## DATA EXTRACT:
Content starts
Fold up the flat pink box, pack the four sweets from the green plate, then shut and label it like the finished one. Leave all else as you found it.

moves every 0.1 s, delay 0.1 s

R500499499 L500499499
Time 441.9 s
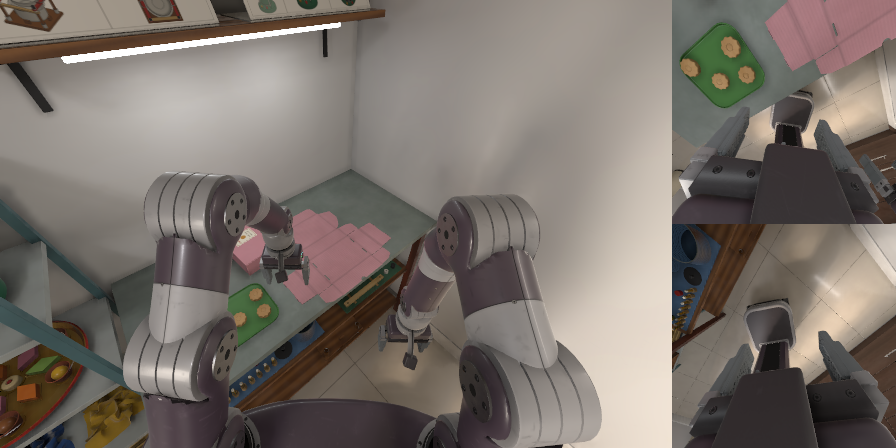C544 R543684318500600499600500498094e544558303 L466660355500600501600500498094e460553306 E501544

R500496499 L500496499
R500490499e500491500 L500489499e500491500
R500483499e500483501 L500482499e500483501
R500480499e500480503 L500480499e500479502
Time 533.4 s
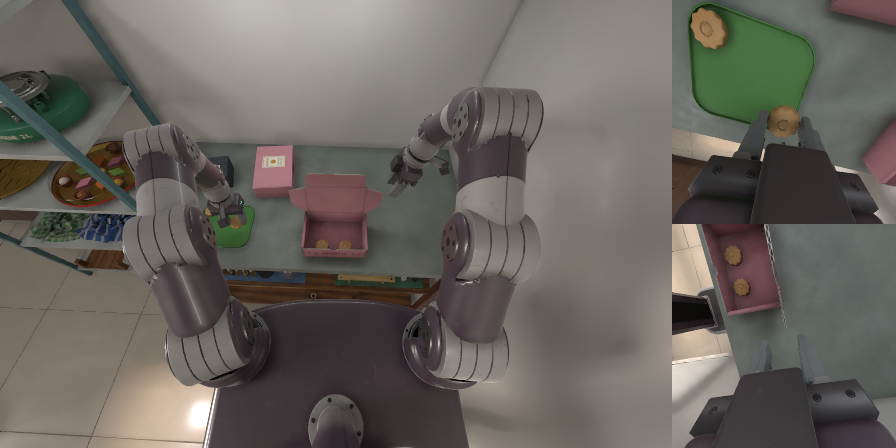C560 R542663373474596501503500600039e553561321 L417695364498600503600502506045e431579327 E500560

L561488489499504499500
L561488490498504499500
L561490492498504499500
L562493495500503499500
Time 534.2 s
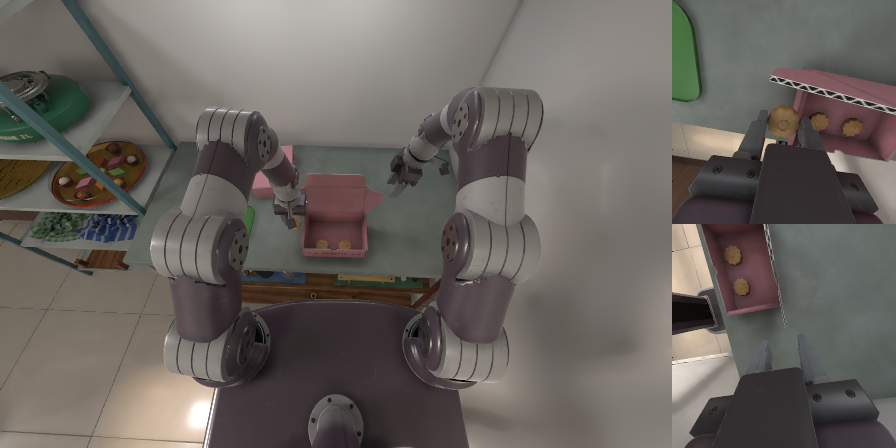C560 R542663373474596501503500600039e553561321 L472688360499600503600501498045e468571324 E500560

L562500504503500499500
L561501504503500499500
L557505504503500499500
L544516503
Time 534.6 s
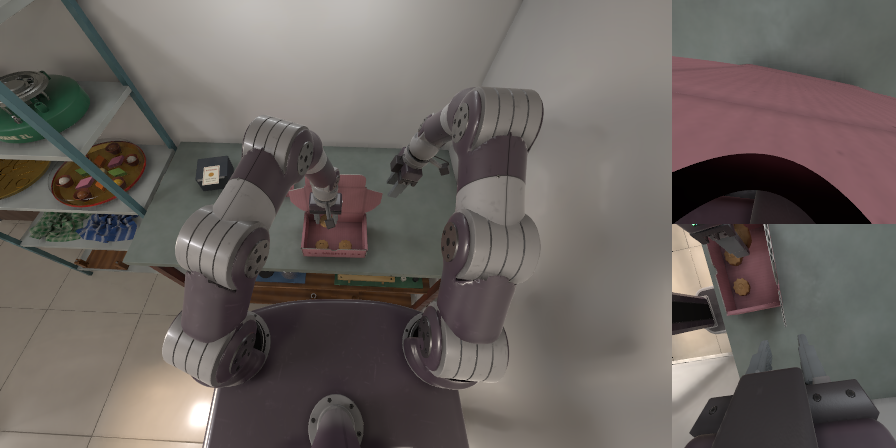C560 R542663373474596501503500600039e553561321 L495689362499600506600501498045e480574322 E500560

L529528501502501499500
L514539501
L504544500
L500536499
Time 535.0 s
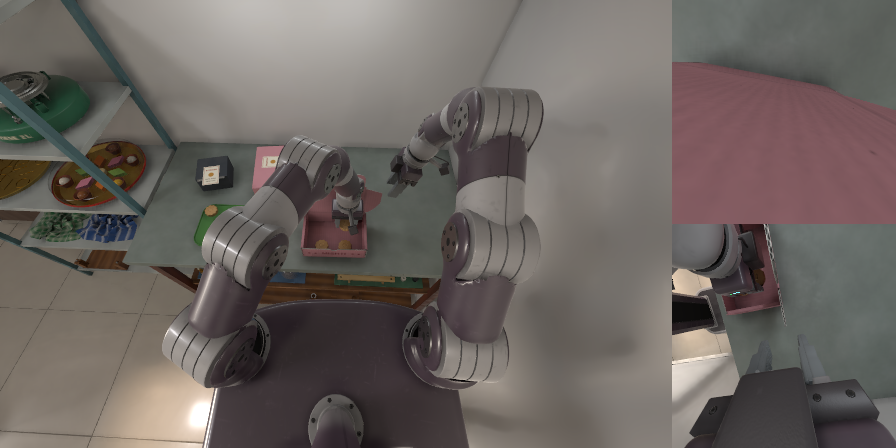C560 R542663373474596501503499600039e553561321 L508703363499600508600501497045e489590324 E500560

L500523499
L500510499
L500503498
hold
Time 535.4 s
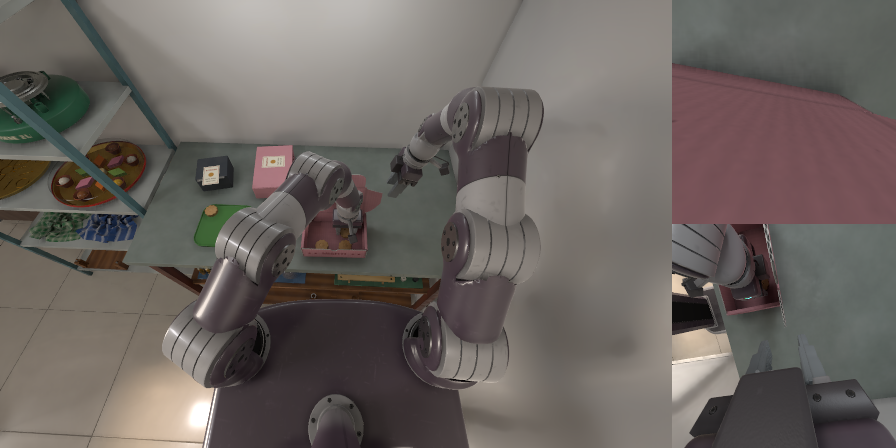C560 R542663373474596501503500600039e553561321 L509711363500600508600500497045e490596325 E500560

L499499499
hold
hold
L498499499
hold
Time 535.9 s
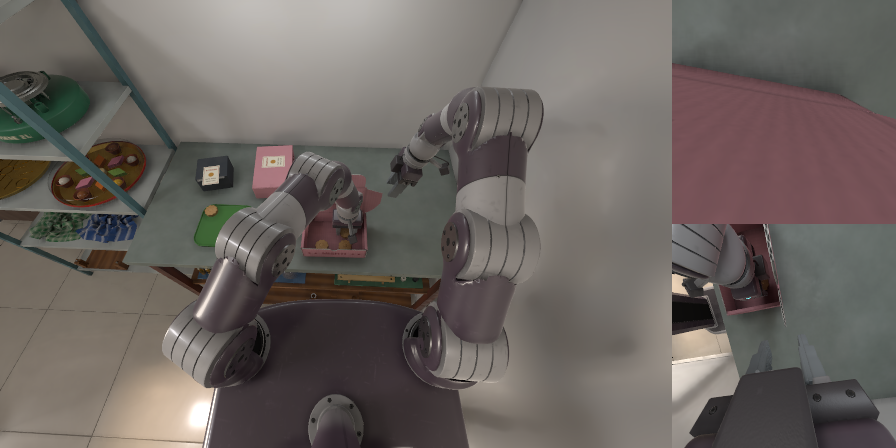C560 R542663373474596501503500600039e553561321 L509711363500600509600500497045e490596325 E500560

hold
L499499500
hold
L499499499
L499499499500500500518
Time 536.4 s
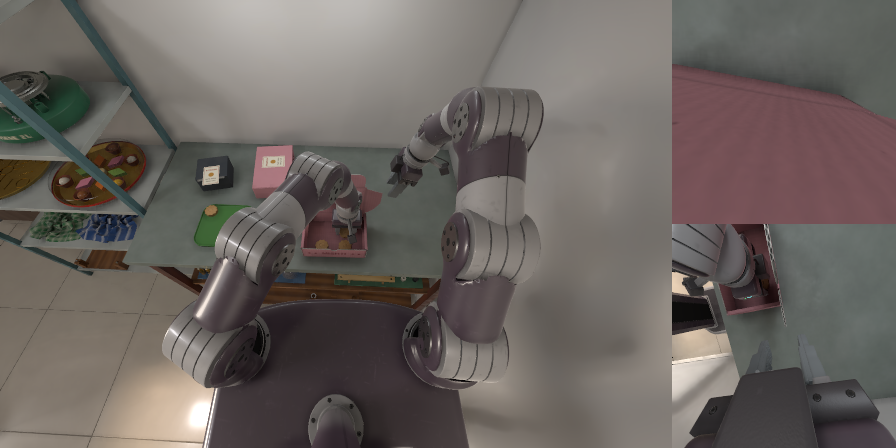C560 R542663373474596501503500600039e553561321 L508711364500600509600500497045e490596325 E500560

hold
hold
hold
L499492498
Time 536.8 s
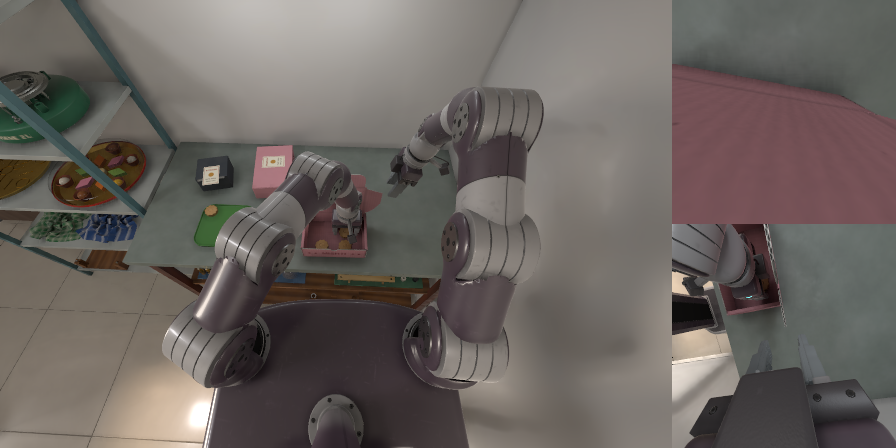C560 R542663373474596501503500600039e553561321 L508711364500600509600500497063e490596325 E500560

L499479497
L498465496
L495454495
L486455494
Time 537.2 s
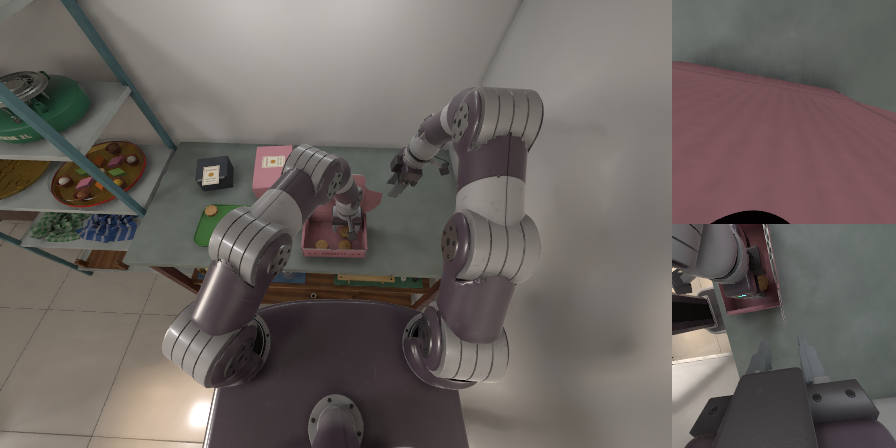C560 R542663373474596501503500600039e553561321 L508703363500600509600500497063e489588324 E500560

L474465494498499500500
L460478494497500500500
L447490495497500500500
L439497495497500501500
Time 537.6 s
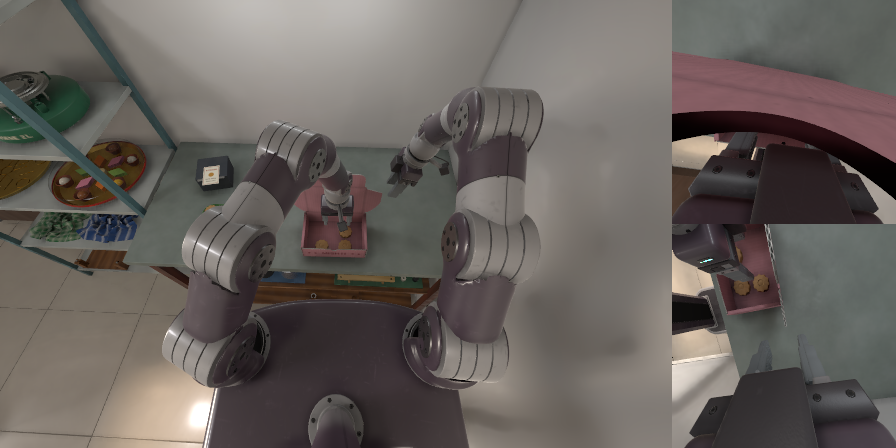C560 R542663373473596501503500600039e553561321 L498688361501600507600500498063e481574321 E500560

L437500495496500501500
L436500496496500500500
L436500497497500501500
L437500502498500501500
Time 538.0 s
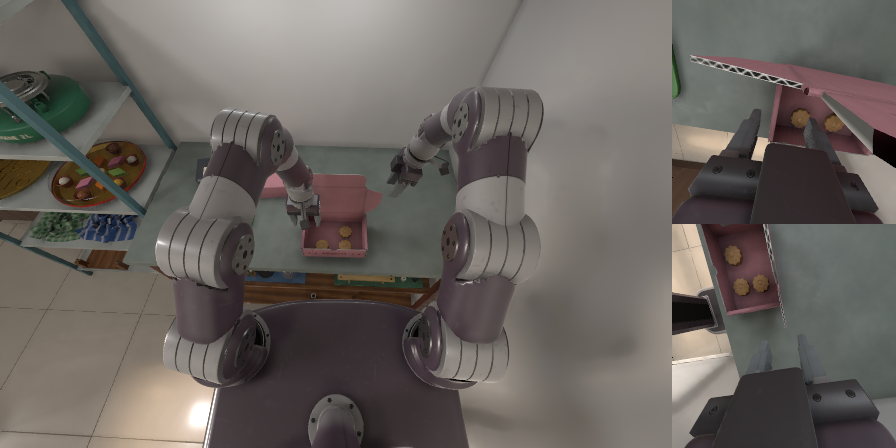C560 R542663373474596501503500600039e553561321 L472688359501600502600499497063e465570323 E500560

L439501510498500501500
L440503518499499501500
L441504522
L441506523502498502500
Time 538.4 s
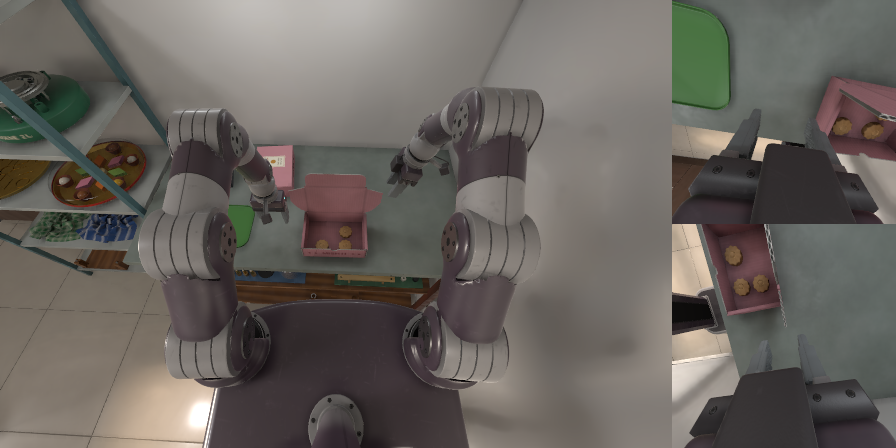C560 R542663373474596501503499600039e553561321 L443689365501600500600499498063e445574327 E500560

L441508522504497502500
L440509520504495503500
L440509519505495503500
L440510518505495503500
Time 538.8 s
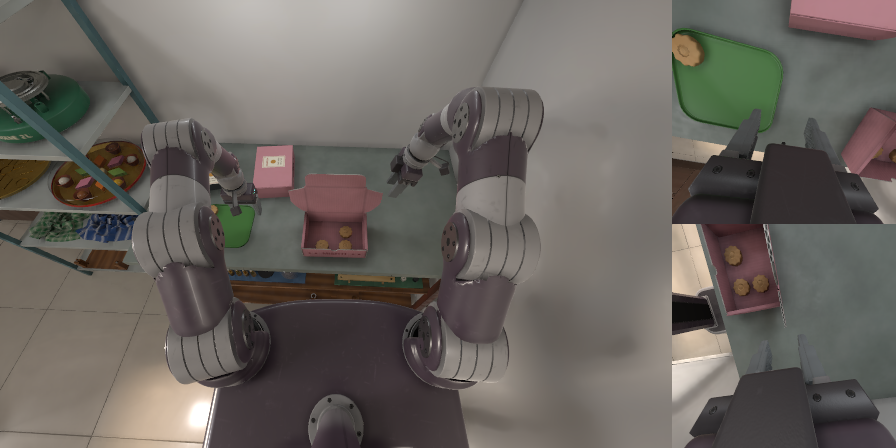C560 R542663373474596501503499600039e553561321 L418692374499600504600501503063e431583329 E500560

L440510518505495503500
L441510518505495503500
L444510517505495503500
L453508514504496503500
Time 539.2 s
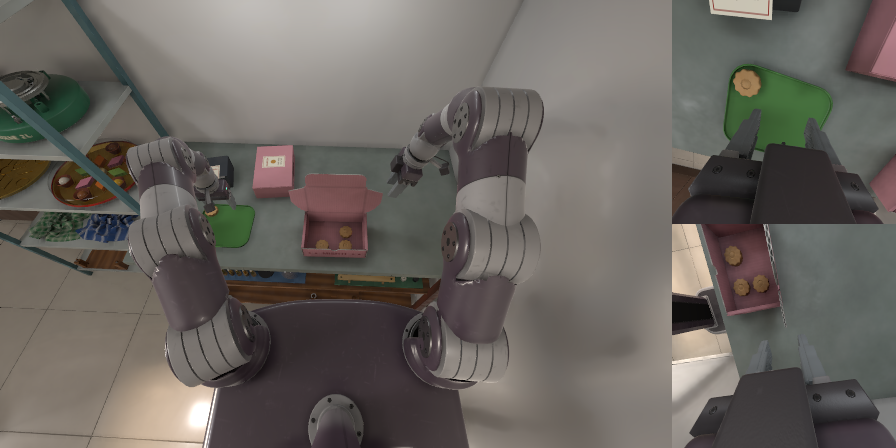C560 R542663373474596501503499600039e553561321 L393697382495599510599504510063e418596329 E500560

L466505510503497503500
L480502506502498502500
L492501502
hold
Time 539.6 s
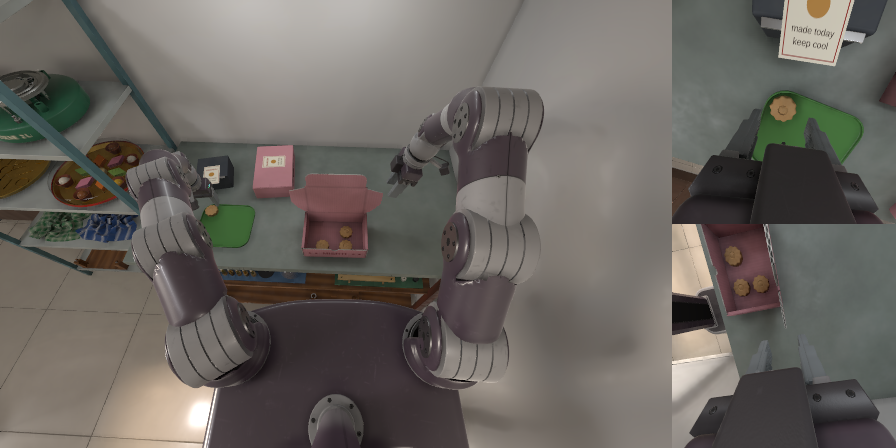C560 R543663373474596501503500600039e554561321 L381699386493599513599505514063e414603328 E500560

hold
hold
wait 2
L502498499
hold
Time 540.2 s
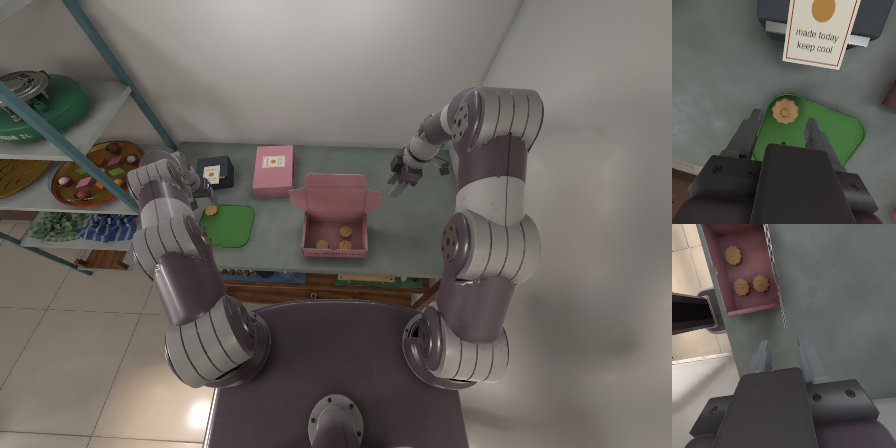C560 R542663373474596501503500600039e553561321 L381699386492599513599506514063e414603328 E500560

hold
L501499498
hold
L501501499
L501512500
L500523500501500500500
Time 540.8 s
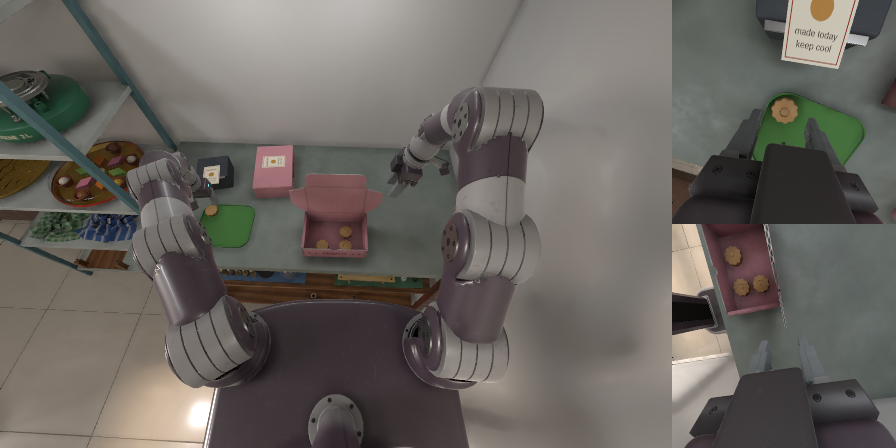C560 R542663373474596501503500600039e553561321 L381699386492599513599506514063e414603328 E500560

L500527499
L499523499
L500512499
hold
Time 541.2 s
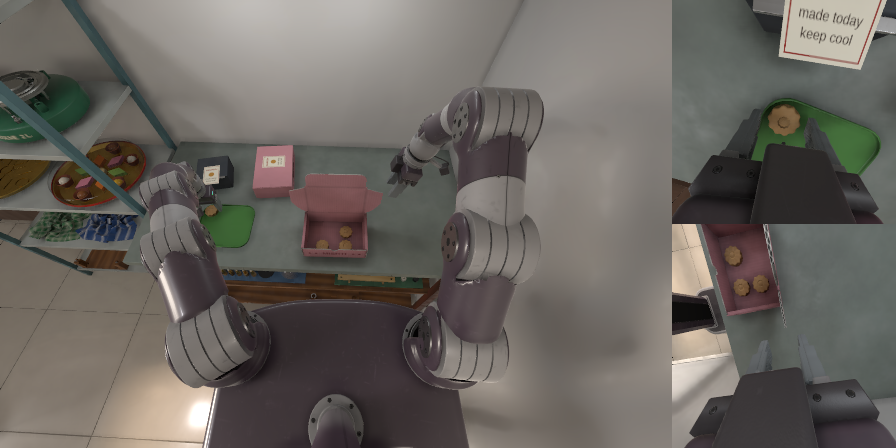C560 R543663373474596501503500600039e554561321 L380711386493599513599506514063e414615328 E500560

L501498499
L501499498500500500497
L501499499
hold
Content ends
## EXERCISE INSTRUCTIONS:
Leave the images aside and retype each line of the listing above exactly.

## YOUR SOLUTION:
Fold up the flat pink box, pack the four sweets from the green plate, then shut and label it like the finished one. Leave all else as you found it.

moves every 0.1 s, delay 0.1 s

R500499499 L500499499
Time 441.9 s
C544 R543684318500600499600500498094e544558303 L466660355500600501600500498094e460553306 E501544

R500496499 L500496499
R500490499e500491500 L500489499e500491500
R500483499e500483501 L500482499e500483501
R500480499e500480503 L500480499e500479502
Time 533.4 s
C560 R542663373474596501503500600039e553561321 L417695364498600503600502506045e431579327 E500560

L561488489499504499500
L561488490498504499500
L561490492498504499500
L562493495500503499500
Time 534.2 s
C560 R542663373474596501503500600039e553561321 L472688360499600503600501498045e468571324 E500560

L562500504503500499500
L561501504503500499500
L557505504503500499500
L544516503
Time 534.6 s
C560 R542663373474596501503500600039e553561321 L495689362499600506600501498045e480574322 E500560

L529528501502501499500
L514539501
L504544500
L500536499
Time 535.0 s
C560 R542663373474596501503499600039e553561321 L508703363499600508600501497045e489590324 E500560

L500523499
L500510499
L500503498
hold
Time 535.4 s
C560 R542663373474596501503500600039e553561321 L509711363500600508600500497045e490596325 E500560

L499499499
hold
hold
L498499499
hold
Time 535.9 s
C560 R542663373474596501503500600039e553561321 L509711363500600509600500497045e490596325 E500560

hold
L499499500
hold
L499499499
L499499499500500500518
Time 536.4 s
C560 R542663373474596501503500600039e553561321 L508711364500600509600500497045e490596325 E500560

hold
hold
hold
L499492498
Time 536.8 s
C560 R542663373474596501503500600039e553561321 L508711364500600509600500497063e490596325 E500560

L499479497
L498465496
L495454495
L486455494
Time 537.2 s
C560 R542663373474596501503500600039e553561321 L508703363500600509600500497063e489588324 E500560

L474465494498499500500
L460478494497500500500
L447490495497500500500
L439497495497500501500
Time 537.6 s
C560 R542663373473596501503500600039e553561321 L498688361501600507600500498063e481574321 E500560

L437500495496500501500
L436500496496500500500
L436500497497500501500
L437500502498500501500
Time 538.0 s
C560 R542663373474596501503500600039e553561321 L472688359501600502600499497063e465570323 E500560

L439501510498500501500
L440503518499499501500
L441504522
L441506523502498502500
Time 538.4 s
C560 R542663373474596501503499600039e553561321 L443689365501600500600499498063e445574327 E500560

L441508522504497502500
L440509520504495503500
L440509519505495503500
L440510518505495503500
Time 538.8 s
C560 R542663373474596501503499600039e553561321 L418692374499600504600501503063e431583329 E500560

L440510518505495503500
L441510518505495503500
L444510517505495503500
L453508514504496503500
Time 539.2 s
C560 R542663373474596501503499600039e553561321 L393697382495599510599504510063e418596329 E500560

L466505510503497503500
L480502506502498502500
L492501502
hold
Time 539.6 s
C560 R543663373474596501503500600039e554561321 L381699386493599513599505514063e414603328 E500560

hold
hold
wait 2
L502498499
hold
Time 540.2 s
C560 R542663373474596501503500600039e553561321 L381699386492599513599506514063e414603328 E500560

hold
L501499498
hold
L501501499
L501512500
L500523500501500500500
Time 540.8 s
C560 R542663373474596501503500600039e553561321 L381699386492599513599506514063e414603328 E500560

L500527499
L499523499
L500512499
hold
Time 541.2 s
C560 R543663373474596501503500600039e554561321 L380711386493599513599506514063e414615328 E500560

L501498499
L501499498500500500497
L501499499
hold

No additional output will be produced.